Erdoğan, muhafazakâr tabanı bir arada tutmak için peş peşe adımlar attı. Bu hamleler ilk etapta sorunu çözmüş gibi görünse de kısa süre içinde hem ortağında hem de parti içerisinde rahatsızlık yarattı. Artık tek bir AKP’den bahsetmek mümkün değil. Erdoğan’ın birleştirme çabaları ise sonuç vermiyor.

Artık tek bir AKP yok

YAŞAR AYDIN

Ayasofya, hilafet, İstanbul Sözleşmesi derken kendi ifadesiyle “gençlik düşlerine” dönen Erdoğan, ortağı ve parti içinden hatta aileden gelen uyarılarla kendine geldi.

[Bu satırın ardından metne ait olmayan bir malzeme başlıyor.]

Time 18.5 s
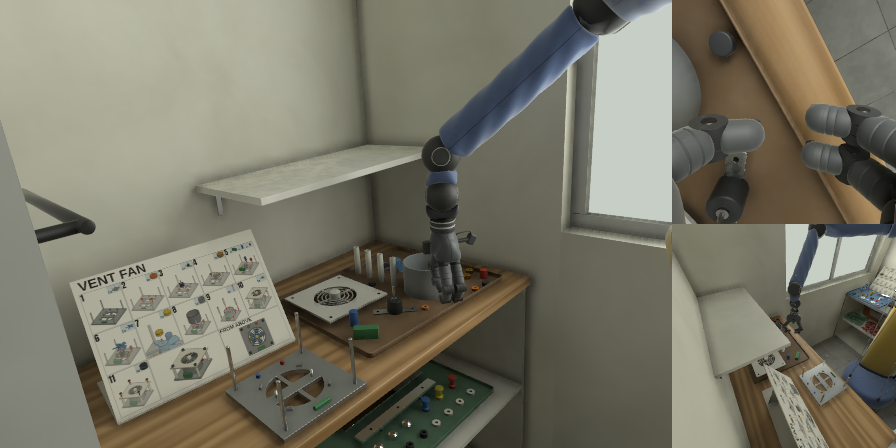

Ayasofya sonrası başlayan hilafet çağrılarına MHP Genel Başkanı Devlet Bahçeli ve ordu üzerinden gelen Atatürk yanıtı Erdoğan’a ilk freni yaptırmıştı. Sonrasında muhafazakâr çevrenin hedef tahtasına koyduğu İstanbul Sözleşmesi de yeni bir çatlağa yol açtı. Bu sefer daha yakından, aileden bir itiraz geldi. Erdoğan’ın kızının yöneticisi olduğu KADEM, sözleşmenin arkasında durdu. Üstelik desteği sadece kendisiyle sınırlı kalmayıp AKP’nin önemli bölümünü arkasına dizmeyi başardı. O kadar ki iş Akit yazarı Abdurrahman Dilipak’ı dava etmeye kadar vardı.

BİR ANLIK HEGEMONYA

Erdoğan’ın attığı adımlar kelimenin tam anlamıyla anlık rahatlamalar yaratıyor. Kalabalıkları meydana çeken, gürültüyü artıran, sadece onların sesinin duyulduğu anlar gelip geçici bir zafer duygusu veriyor. Kurduğu hegemonya da kısa süreli oluyor. Tabanın küçük bir bölümünde memnuniyet yaratsa da bir türlü genele yayılmıyor. Üstelik Erdoğan sadece tabanını değil ortağı MHP’yi de memnun etmek zorunda. Ayasofya’ya kadar her konuda destek açıklayan MHP iş hilafet olunca ve süreç Atatürk’e dayanınca aynı rahatlıkta olamıyor. Son olayda olduğu gibi sıkıntısını Erdoğan’a iletmekten de geri durmuyor.

İLK DÜŞEN DİLİPAK

Erdoğan’ın tabanı bir arada tutma çabası sürekli yeni bariyerlere çarpıyor. Bunun birden fazla nedeni olsa da en belirgin olanı partinin ve kadrosunun yaşadığı değişim. Artık tek bir AKP’den ve AKP’liden bahsetmek mümkün değil. Erdoğan’ın şemsiye gibi tüm farklılıkları örtme çabası sonuç vermiyor. Dilipak’tan Ethem Sancak’a uzanan AKP’li olduğu gibi Akit’ten Sabah gazetesine kadar da AKP’lilik var. Talepleri ve yöntemleri birbirinden oldukça farklı bu kesimler Erdoğan’ın izleyeceği yolda etkili olmaya çalışıyor. Kendilerince ikâmet çiziyorlar. Erdoğan şu ana kadar tüm bu farklılıkları bir arada tutmayı başardı. Ama işi her geçen gün zorlaşıyor. Balonu bir kez daha yükseltmek isteyen Erdoğan, rüzgârın arkasından esmediğinin farkında. Havalanmak için ağırlıkların sepetten atılması gerekiyor. Daha önce olduğu gibi çok kısa bir süre içinde birileri yine sepetten düşecek. İlk düşen Dilipak oldu. Arkası gelecektir.